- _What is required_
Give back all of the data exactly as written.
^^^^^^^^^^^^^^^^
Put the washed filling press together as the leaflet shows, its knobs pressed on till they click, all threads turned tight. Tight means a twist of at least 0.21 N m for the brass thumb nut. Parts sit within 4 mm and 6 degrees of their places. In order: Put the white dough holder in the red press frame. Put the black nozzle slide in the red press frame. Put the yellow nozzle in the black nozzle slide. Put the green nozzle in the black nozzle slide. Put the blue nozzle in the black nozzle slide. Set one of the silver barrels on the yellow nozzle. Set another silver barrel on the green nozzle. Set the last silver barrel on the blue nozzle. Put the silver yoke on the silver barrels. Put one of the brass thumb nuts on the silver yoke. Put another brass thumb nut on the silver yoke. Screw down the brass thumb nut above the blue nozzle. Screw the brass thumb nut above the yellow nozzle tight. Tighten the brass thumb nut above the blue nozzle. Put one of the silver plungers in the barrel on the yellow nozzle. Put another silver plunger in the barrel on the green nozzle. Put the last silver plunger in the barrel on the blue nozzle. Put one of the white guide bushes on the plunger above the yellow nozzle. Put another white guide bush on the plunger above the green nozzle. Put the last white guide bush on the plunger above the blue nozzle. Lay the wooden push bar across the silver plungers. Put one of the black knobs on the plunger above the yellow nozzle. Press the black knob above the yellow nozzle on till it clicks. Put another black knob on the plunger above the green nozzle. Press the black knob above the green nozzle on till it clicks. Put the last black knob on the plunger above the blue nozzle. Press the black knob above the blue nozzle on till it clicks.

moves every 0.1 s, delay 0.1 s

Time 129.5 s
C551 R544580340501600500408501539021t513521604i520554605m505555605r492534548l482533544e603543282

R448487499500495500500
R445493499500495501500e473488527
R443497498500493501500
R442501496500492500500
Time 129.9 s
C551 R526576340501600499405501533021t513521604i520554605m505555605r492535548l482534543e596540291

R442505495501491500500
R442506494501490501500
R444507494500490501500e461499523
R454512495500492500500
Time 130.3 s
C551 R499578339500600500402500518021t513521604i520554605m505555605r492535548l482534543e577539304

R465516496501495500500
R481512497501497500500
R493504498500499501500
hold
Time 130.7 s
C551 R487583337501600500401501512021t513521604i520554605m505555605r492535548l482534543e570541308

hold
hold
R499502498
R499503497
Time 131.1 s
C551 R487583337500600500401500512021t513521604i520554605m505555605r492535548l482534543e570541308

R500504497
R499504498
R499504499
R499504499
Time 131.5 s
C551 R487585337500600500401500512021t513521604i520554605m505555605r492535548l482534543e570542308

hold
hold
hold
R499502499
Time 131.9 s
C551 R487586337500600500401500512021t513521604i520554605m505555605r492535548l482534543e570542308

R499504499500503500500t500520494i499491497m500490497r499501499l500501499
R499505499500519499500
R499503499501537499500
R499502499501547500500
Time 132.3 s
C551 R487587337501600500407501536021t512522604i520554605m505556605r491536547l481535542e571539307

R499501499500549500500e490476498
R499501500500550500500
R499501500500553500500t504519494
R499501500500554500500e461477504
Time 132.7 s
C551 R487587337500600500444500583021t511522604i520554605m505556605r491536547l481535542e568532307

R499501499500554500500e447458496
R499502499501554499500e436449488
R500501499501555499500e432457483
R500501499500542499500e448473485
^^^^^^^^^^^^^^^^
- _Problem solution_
Put the washed filling press together as the leaflet shows, its knobs pressed on till they click, all threads turned tight. Tight means a twist of at least 0.21 N m for the brass thumb nut. Parts sit within 4 mm and 6 degrees of their places. In order: Put the white dough holder in the red press frame. Put the black nozzle slide in the red press frame. Put the yellow nozzle in the black nozzle slide. Put the green nozzle in the black nozzle slide. Put the blue nozzle in the black nozzle slide. Set one of the silver barrels on the yellow nozzle. Set another silver barrel on the green nozzle. Set the last silver barrel on the blue nozzle. Put the silver yoke on the silver barrels. Put one of the brass thumb nuts on the silver yoke. Put another brass thumb nut on the silver yoke. Screw down the brass thumb nut above the blue nozzle. Screw the brass thumb nut above the yellow nozzle tight. Tighten the brass thumb nut above the blue nozzle. Put one of the silver plungers in the barrel on the yellow nozzle. Put another silver plunger in the barrel on the green nozzle. Put the last silver plunger in the barrel on the blue nozzle. Put one of the white guide bushes on the plunger above the yellow nozzle. Put another white guide bush on the plunger above the green nozzle. Put the last white guide bush on the plunger above the blue nozzle. Lay the wooden push bar across the silver plungers. Put one of the black knobs on the plunger above the yellow nozzle. Press the black knob above the yellow nozzle on till it clicks. Put another black knob on the plunger above the green nozzle. Press the black knob above the green nozzle on till it clicks. Put the last black knob on the plunger above the blue nozzle. Press the black knob above the blue nozzle on till it clicks.

moves every 0.1 s, delay 0.1 s

Time 129.5 s
C551 R544580340501600500408501539021t513521604i520554605m505555605r492534548l482533544e603543282

R448487499500495500500
R445493499500495501500e473488527
R443497498500493501500
R442501496500492500500
Time 129.9 s
C551 R526576340501600499405501533021t513521604i520554605m505555605r492535548l482534543e596540291

R442505495501491500500
R442506494501490501500
R444507494500490501500e461499523
R454512495500492500500
Time 130.3 s
C551 R499578339500600500402500518021t513521604i520554605m505555605r492535548l482534543e577539304

R465516496501495500500
R481512497501497500500
R493504498500499501500
hold
Time 130.7 s
C551 R487583337501600500401501512021t513521604i520554605m505555605r492535548l482534543e570541308

hold
hold
R499502498
R499503497
Time 131.1 s
C551 R487583337500600500401500512021t513521604i520554605m505555605r492535548l482534543e570541308

R500504497
R499504498
R499504499
R499504499
Time 131.5 s
C551 R487585337500600500401500512021t513521604i520554605m505555605r492535548l482534543e570542308

hold
hold
hold
R499502499
Time 131.9 s
C551 R487586337500600500401500512021t513521604i520554605m505555605r492535548l482534543e570542308

R499504499500503500500t500520494i499491497m500490497r499501499l500501499
R499505499500519499500
R499503499501537499500
R499502499501547500500
Time 132.3 s
C551 R487587337501600500407501536021t512522604i520554605m505556605r491536547l481535542e571539307

R499501499500549500500e490476498
R499501500500550500500
R499501500500553500500t504519494
R499501500500554500500e461477504
Time 132.7 s
C551 R487587337500600500444500583021t511522604i520554605m505556605r491536547l481535542e568532307

R499501499500554500500e447458496
R499502499501554499500e436449488
R500501499501555499500e432457483
R500501499500542499500e448473485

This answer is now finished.